Дома графа Лайла ждало страшное известие: день назад его жена пропала. Балия не находила себе места от волнения. Управляющий Уоррел отчаянно сожалел, что не поехал вместе с госпожой осматривать поместье.

– Графиня собиралась навестить жителей дальних домов, милорд, – объяснял он. – Сказала, что не хочет меня беспокоить и отрывать от неотложных дел. Не должно было случиться ничего плохого: расстояние невелико, а она отправилась верхом.

– Но зачем ей понадобилось ехать в дальние дома? – недоумевал граф. – Что за странная выходка? – Возможно, Лучиана не ошиблась, предположив, что попытка вовлечь Луку в заговор имела целью нанести удар ему, Роберту Минтону.

– Госпоже сообщили, что двое детей одного из работников, чья жена умерла, покрылись сыпью, – пояснил управляющий.

– И она захотела принять меры, чтобы зараза не распространилась дальше и не помешала уборке урожая, – добавила Балия.

– И кто же именно сообщил новость? – уточнил граф.

Балия посмотрела на Мали.

– Ты была с госпожой. Кто это был?

– Дочка кузнеца, – без тени сомнения ответила маленькая горничная.

– А кто-нибудь спросил ее, откуда пришло известие? – продолжал терпеливо допытываться граф, а когда все покачали головами, решительно распорядился: – Уоррел, приведите ко мне дочку кузнеца.

– Слава богу, что вы приехали, милорд, – взволнованно заговорила Балия.

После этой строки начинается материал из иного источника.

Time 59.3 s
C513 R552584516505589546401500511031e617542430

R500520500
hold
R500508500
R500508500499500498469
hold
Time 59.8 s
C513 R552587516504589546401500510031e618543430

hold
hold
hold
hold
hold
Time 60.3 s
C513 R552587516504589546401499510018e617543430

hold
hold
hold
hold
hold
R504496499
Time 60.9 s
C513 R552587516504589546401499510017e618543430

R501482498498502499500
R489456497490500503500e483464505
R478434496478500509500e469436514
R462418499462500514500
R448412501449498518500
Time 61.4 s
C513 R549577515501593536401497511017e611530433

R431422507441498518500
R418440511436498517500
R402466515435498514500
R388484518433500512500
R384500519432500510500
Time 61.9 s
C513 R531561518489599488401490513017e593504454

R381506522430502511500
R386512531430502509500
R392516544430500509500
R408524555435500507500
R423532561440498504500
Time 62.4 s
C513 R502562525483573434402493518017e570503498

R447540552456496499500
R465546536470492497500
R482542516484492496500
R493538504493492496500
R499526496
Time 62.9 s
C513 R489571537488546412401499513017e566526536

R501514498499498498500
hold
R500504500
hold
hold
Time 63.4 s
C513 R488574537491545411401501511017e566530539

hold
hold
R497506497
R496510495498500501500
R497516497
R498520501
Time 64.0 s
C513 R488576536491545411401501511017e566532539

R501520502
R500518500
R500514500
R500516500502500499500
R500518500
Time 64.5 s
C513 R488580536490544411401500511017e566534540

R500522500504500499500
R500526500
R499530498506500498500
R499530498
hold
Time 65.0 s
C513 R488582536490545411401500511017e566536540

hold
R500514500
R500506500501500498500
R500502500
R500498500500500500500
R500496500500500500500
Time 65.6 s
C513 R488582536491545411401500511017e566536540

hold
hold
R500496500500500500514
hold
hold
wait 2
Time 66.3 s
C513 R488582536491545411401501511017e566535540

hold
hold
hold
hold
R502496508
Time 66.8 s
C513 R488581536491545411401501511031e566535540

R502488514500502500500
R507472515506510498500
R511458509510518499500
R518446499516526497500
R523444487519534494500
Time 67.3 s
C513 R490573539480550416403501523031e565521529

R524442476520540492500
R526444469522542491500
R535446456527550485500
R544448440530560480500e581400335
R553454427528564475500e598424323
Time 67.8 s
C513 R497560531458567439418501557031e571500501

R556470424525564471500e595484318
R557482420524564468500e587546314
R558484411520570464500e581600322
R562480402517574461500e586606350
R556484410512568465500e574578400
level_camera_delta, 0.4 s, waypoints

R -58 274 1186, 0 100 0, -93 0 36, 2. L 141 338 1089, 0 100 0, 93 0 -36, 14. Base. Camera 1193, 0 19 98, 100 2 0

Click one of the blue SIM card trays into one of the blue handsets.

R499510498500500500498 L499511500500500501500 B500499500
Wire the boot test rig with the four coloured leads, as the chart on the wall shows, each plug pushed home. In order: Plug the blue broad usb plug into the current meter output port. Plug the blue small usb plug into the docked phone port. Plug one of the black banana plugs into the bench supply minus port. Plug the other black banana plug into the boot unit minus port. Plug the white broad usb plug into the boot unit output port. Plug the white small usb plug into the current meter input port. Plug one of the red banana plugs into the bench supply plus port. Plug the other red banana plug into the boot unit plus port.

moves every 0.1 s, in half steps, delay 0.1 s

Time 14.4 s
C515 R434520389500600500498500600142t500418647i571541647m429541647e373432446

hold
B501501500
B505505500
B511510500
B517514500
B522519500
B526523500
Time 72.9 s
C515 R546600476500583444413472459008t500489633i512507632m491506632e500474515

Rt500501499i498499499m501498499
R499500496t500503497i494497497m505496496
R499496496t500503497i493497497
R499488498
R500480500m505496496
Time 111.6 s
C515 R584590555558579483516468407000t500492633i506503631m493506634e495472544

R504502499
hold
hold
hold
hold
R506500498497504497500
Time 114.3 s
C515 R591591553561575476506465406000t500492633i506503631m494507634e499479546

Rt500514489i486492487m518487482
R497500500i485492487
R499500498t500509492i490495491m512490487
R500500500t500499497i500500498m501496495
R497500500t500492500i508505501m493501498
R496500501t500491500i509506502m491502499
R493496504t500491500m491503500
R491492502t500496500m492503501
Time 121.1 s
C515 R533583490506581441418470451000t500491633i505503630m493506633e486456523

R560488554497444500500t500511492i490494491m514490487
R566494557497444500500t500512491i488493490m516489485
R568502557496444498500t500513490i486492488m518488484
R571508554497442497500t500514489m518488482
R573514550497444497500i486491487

Глаза ее распухли и покраснели от слез. – Я ужасно испугалась, но не знала, что делать.

– Успокойся, все образуется, – заверил граф, однако сам спокойствия не ощущал. Трудно было предположить, кому и зачем понадобилось украсть графиню. О бандитах в их краю давно не слышали.

Дочка кузнеца выглядела испуганной.

– Я не сделала ничего плохого, милорд, – захныкала она.

– Перестань реветь, – строго приказал лорд Лайл. – Всего лишь хочу узнать, кто велел тебе сообщить госпоже о болезни в дальних домах.

– Он дал мне полпенни, милорд, чтобы летом, когда придет торговец, я купила себе новые яркие ленты, – всхлипывая, ответила девочка.